Off, of! Herşeyin aksi gittiği bugünde bari becerebildğim bi işe kalkışayım da azcık ağzımız tatlansın demiştim ama, Erol'un işi varmış Ali beyler teşrif ettiler ancak, naapalım.

Neyseki evdeki centilmenler hiç bozuntuya vermeden, güzel olmuş diye diye yediler de az biraz toparladık morali.

26 Haziran 2009 Cuma

teknosa ceksın

Bu sıralar dengem kaydı yine. Bundan bahsedecektim aslında ama Michael Jackson ölmüş, bahsetmeden geçmek olmaz. Mübarek gecede ölmüş, iyi adammış deniyor bi de. Bilemem iyi mi kötü mü. Bu sıralar dünya sadece benim etrafımda dönüyor, maykıl amca diyince şimdi aklıma gelen şey ancak
- hey corç versene borç
- olmaz maykıl, yandan kaykıl
oluyo. İğrencim di mi? Evet öyleyim. Bu daha ne ki? Bu akşam Handbook of CCD Astronomy kitabını aradığımı Ziza'ya anlatmak için kurduğum cümleleri düşününce bu daha ne ki?!?

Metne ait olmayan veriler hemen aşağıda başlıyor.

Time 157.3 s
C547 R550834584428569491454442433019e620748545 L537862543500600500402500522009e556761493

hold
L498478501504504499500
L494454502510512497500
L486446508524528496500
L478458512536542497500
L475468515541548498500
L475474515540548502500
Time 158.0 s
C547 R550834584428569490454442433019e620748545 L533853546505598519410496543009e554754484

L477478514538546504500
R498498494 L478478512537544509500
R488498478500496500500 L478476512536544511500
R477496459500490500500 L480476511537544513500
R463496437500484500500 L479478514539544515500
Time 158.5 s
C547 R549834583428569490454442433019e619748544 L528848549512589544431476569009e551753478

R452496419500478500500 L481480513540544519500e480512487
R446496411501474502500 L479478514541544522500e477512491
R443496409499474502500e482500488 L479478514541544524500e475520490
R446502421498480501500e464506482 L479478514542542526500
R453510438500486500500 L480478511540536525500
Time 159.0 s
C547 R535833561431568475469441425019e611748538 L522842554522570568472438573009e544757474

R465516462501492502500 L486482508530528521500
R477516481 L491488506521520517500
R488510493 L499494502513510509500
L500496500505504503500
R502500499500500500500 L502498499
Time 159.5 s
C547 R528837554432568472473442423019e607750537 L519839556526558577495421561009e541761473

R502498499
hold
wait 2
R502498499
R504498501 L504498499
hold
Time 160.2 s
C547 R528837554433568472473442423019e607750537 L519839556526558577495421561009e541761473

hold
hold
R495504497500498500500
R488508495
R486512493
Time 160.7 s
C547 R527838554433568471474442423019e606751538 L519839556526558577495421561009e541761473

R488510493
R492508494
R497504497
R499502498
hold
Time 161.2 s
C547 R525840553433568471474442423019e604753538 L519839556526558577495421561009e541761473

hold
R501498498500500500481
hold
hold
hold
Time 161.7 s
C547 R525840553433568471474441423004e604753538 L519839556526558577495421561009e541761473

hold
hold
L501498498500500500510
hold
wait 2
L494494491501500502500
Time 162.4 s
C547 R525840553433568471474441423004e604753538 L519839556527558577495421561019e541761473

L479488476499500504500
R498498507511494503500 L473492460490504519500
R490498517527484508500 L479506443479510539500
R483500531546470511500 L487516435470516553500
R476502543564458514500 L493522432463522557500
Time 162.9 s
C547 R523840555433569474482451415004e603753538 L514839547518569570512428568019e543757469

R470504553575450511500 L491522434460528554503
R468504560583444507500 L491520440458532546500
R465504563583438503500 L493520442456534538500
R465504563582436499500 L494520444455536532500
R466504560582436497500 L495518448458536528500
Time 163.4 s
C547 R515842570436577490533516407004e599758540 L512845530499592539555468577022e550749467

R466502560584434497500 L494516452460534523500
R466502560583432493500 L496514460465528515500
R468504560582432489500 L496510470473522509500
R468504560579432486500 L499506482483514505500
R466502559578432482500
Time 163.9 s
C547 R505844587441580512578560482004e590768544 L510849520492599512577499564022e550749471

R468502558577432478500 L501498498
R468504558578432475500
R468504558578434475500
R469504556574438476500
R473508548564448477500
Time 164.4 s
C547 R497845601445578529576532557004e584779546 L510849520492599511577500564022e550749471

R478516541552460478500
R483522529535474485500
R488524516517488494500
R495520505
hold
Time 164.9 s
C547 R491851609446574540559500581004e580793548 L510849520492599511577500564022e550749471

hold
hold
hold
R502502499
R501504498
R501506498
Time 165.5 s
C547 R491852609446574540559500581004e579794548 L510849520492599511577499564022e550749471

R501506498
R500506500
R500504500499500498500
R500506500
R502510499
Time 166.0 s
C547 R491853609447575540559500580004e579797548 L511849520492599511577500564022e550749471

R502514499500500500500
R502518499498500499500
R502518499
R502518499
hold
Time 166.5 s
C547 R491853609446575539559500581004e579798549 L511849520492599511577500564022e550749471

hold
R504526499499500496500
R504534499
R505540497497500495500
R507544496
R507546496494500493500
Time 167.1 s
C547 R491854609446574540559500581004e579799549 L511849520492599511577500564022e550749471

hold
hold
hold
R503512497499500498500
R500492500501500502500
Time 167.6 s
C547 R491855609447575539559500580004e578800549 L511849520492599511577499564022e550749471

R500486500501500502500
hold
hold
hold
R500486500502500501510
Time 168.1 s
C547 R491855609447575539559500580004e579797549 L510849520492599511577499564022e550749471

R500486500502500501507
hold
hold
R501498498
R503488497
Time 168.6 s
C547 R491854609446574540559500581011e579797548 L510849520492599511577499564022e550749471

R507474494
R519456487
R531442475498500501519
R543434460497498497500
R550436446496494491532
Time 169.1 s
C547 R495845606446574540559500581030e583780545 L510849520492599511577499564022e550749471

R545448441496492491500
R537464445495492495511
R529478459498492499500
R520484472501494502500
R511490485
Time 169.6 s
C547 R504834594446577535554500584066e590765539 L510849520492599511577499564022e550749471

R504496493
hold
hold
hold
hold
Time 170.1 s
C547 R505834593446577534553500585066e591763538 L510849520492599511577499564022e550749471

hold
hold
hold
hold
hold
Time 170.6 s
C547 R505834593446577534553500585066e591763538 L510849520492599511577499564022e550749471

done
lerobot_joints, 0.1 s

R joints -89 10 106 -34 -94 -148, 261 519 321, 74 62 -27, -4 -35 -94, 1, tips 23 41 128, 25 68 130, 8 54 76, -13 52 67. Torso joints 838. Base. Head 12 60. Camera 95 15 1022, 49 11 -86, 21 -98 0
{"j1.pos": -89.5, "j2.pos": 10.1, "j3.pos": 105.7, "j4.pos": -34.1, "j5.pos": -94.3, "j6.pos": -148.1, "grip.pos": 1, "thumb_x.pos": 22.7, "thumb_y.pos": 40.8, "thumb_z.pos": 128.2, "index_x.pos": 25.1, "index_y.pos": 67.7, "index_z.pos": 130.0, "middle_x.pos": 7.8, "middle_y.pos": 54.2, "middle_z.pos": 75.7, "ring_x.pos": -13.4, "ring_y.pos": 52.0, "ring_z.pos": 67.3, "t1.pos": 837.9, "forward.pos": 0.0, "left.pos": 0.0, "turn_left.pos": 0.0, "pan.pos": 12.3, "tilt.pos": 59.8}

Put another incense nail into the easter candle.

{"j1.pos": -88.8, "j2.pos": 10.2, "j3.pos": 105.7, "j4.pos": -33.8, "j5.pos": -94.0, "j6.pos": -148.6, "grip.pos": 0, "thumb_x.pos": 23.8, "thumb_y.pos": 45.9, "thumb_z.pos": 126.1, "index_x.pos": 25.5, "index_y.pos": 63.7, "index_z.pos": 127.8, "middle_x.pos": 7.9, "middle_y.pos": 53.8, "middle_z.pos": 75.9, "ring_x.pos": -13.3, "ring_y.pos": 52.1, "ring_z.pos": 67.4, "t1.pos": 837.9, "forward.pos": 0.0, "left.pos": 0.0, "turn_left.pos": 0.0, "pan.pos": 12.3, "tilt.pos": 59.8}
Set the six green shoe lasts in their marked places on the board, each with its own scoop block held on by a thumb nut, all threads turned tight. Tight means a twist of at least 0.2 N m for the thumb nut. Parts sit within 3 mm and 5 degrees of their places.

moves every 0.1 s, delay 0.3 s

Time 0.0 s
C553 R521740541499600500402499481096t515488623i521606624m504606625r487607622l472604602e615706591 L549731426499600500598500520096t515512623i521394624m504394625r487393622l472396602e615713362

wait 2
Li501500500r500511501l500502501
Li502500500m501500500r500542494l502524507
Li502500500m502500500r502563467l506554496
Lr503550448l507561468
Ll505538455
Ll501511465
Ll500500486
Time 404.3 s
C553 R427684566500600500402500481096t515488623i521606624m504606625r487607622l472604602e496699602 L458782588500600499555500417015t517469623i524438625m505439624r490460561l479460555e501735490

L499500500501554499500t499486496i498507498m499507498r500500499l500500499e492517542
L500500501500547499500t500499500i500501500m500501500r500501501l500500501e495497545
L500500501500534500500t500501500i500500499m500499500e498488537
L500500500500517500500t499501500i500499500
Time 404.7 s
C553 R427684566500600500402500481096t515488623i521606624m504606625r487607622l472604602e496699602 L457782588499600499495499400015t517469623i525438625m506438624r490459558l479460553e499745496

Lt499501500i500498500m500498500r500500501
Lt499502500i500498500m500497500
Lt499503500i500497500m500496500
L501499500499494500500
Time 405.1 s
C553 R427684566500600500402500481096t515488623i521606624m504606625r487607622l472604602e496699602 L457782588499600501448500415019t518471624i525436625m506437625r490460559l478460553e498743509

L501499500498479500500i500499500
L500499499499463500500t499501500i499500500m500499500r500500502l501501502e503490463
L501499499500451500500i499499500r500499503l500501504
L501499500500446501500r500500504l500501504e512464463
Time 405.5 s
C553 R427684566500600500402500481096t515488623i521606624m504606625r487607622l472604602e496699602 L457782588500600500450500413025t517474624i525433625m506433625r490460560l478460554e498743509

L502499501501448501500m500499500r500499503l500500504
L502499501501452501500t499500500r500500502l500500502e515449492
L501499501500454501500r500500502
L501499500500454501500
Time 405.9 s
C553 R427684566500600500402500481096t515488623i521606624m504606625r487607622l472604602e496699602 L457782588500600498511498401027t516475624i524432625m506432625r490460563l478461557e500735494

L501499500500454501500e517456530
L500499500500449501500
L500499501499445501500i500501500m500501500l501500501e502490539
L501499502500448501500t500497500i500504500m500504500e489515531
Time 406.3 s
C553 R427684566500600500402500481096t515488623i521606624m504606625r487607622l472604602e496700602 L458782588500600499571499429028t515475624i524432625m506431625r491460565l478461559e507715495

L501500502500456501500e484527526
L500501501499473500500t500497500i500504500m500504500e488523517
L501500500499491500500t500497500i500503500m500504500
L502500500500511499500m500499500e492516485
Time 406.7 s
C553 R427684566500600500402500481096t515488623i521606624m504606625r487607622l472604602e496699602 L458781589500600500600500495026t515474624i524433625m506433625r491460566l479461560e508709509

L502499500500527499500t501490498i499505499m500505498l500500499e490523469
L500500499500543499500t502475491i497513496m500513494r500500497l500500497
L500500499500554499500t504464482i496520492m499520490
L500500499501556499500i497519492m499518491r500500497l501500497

Salak Teknosa'dan HP Deskjet yazıcı almıştık geçenlerde. Tez meselesine ciddi ciddi el atınca, ekrandan makale okumak vs. eziyet olunca, eve yazıcı şart oluyor. İleride daha iyisini alırız şimdilik işimizi bu görür, diyip 63 TL'ye aldık bi kıytırık bişiy ama sonra bi şekilde renkli lazer printer çıkınca cikletten, HP'yi geri verelim bari dedik. Dedik ama Teknosa'lı üstünzekalı insanlar bize dedi ki: "biz yazıcıyı geri alırız, ancak nakit vermeyiz paranızı çek veririz, üstelik de %15 kesinti yaparız ve bi de içindeki kartuşları açmış kullanmış olduğunuz için onları satın almanız gerekir".
Biz de dedik ki: "diyelim ki kabul: bir renkli bir siyah kartuş kaç para ediyo, bi diyin hele" kabul edeceğimizden değil de olayın saçmalığını göstermek için tabii.
Dediler ki "67 TL"
dedik ki "yani sizden 63TL'ye aldığımız yazıcıdan kurtulmak için üstüne 67 TL daha vermemiz gerekiyor size, öyle mi?"
Dediler ki "öyle"
Dedik ki 1 nisan geçeli çok oldu, toplayın aklınızı başınıza höööööyttt!
Biz böyle diyince akıllandılar, %15 kesintili alışveriş çekimizi verdiler. Biz de o paraya kablosuz klavye ve fare takımı aldık. Aldık almasına da ben yine de sevmedim bunu çünkü bu klavye takılıyo. Mesela geçen gün firefox'da yeni bir sekme açmak için Ctrl+T'ye bastım bir kez ama bu akıllı klavye takıldı ve n~sonsuz adet yeni sekme açtı. Açılan sekmeleri kapatma çalışmam yaklaşık 10 dk sürdü! Bi de mesela bu akşam perişte ile çettirirken de takıldı seksen kere falan filan. Uf uyuz oldum bu klavyeye işte.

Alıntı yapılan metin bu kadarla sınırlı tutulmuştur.